8) Ce calendrier comportait douze mois de trente jours plus cinq jours supplémentaires, dits « épagomènes ». Il s’agissait d’un calendrier dit « vague » car dérivant du rythme des saisons de 0,2422 jour par an. En 238 avant J.-C., le pharaon PTOLEMEE III tente d’ajouter un sixième jour épagomène tous les quatre ans. Cette réforme sera imposé par AUGUSTE en 29 avant J.-C. L’année commençait le 1er du mois thot, jour sacré correspondant à l’origine au solstice d’été, à la crue du Nil et au « lever héliatique de Sirius ». Du fait de l’entêtement des Egyptiens à suivre une année de 365 jours, le 1er thot dériva jusqu’à tomber le 29 août lors de l’adoption du jour bissextile. Le 29 août est alors devenu le premier jour de l’année copte.A la vieille de l’apparition du Christianisme, Orient et Occident présentaient des principes très voisins concernant le calendrier.

9) Macrobe prétend que ces jours additionnels furent ajoutés immédiatement après le dernier de chacun de ces mois pour éviter de déplacer des fêtes établies. Ces jours supplémentaires eurent pour effet d’augmenter le compte initial du jour situé juste après les ides, ce qui ne fut pas sans conséquence sur les dates d’anniversaire des Romains nés après les ides. Ainsi, Marc Antoine, né le 14ème jour de ianuarius, décida de le conserver ainsi, ce qui fit passer sa date d’anniversaire de a.d. XVII Kal. Feb. à a.d. XIX Kal. Feb., une date qui n’existait pas auparavant. Livie la conserva à a.d. III Kal. Feb., ce qui la décala du 28ème au 30ème jour de ianuarius. Auguste conserva la sienne au 23ème jour de septembre, mais les deux dates, l’ancienne a.d. VIII Kal. Oct. et la nouvelle a.d. IX Kal. Oct., étaient célébrées à certains endroits.
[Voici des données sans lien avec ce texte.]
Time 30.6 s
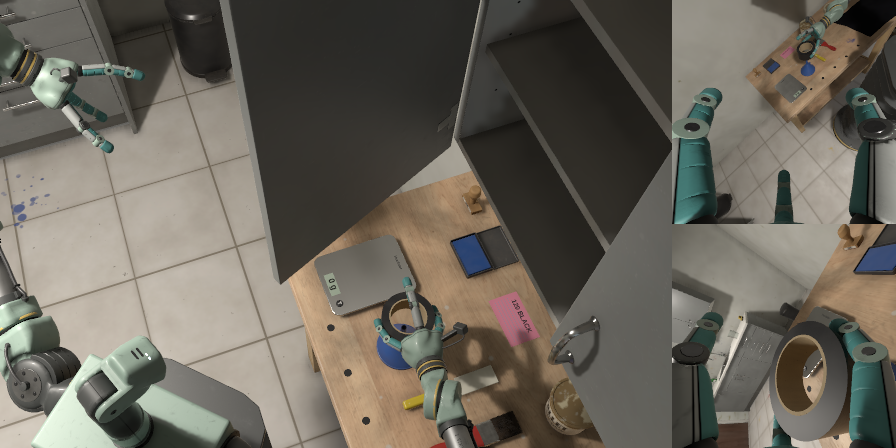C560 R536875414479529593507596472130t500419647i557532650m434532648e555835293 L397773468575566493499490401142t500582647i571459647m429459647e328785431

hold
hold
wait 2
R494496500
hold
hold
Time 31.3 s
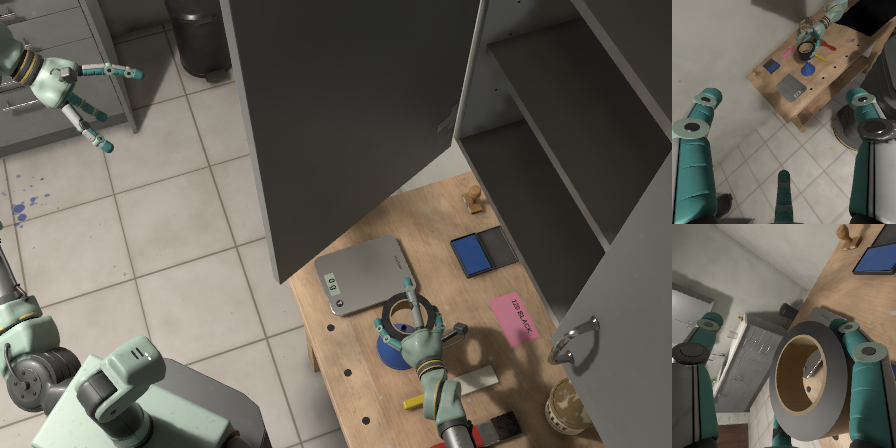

9bis) Jérusalem. Les Eglises orthodoxes refusèrent toute la partie lunaire.
Presque toutes les Eglises orthodoxes continuent de célébrer les Pâques selon le calendrier julien le calendrier julien, à l’exception de l’Eglise orthodoxe de Finlande qui utilise le calendrier grégorien.
Dans un espoir d’un meilleur dialogue avec l’Eglise d’Occident, certaines Eglises orthodoxes ont accepté la partie solaire du calendrier julien révisé : le patriarcat œcuménique de Constantinople, les patriarcats d’Alexandrie et d’Antioche, les Eglises de Grèce, Chypre, Roumanie, Pologne et Bulgarie. Les fêtes fixes sont déterminées selon le calendrier grégorien, et les fêtes mobiles selon le calendrier julien.
Les Eglises orthodoxes de Jérusalem, Russie, Macédoine, Serbie Géorgie et Ukraine continuent de fêter toutes les fêtes selon l’ancien calendrier julien (fêtes fixes – par exemple Noël le 25 décembre julien soit le 7 janvier grégorien – et fêtes mobiles).
Outre les églises déjà citées, le calendrier julien demeure utilisé en Afrique du Nord, chez les Berbères. Le premier jour de l’année correspond actuellement au 14 janvier grégorien.

10) L’astronome JOHN HERSCHEL a proposé d’amender la règle pour considérer les multiples de 4000 comme des années normales (bien que s’agissant d’années séculaires divisibles par 400). Mais du fait du raccourcissement de l’année tropique (évalué à 0,5 seconde par siècle) et de l’allongement du jour (de 1,64 milliseconde par siècle), il est illusoire d’arriver à ce niveau de précision, les incertitudes sur la durée de l’année sur 10000 ans étant du même ordre de grandeur.

11) Cette adoption du nouveau calendrier fut prétexte à émeutes, car certains prétendaient qu’on devrait payer un loyer mensuel complet avec seulement 21 jours ouvrés.

12) La Suède, qui utilisait le calendrier julien, tenta d’utiliser un calendrier julien modifié pour passer graduellement au calendrier grégorien sans appliquer le décalage de dix jours. Le processus devait réduire graduellement le décalage d’un jour par an pendant onze ans. Seule l’année 1700 fut ainsi modifiée et considérée comme année normale (selon le calendrier grégorien) et non bissextile (selon le calendrier julien). Revenant au calendrier traditionnel en 1712, il fallut ajouter deux jours intercalaires en février (année doublement bissextile et « créant » pour l’occasion un 30 février !) pour rattraper le retard pris en 1700 par rapport au calendrier julien en vigueur chez ses voisins protestants ou orthodoxes.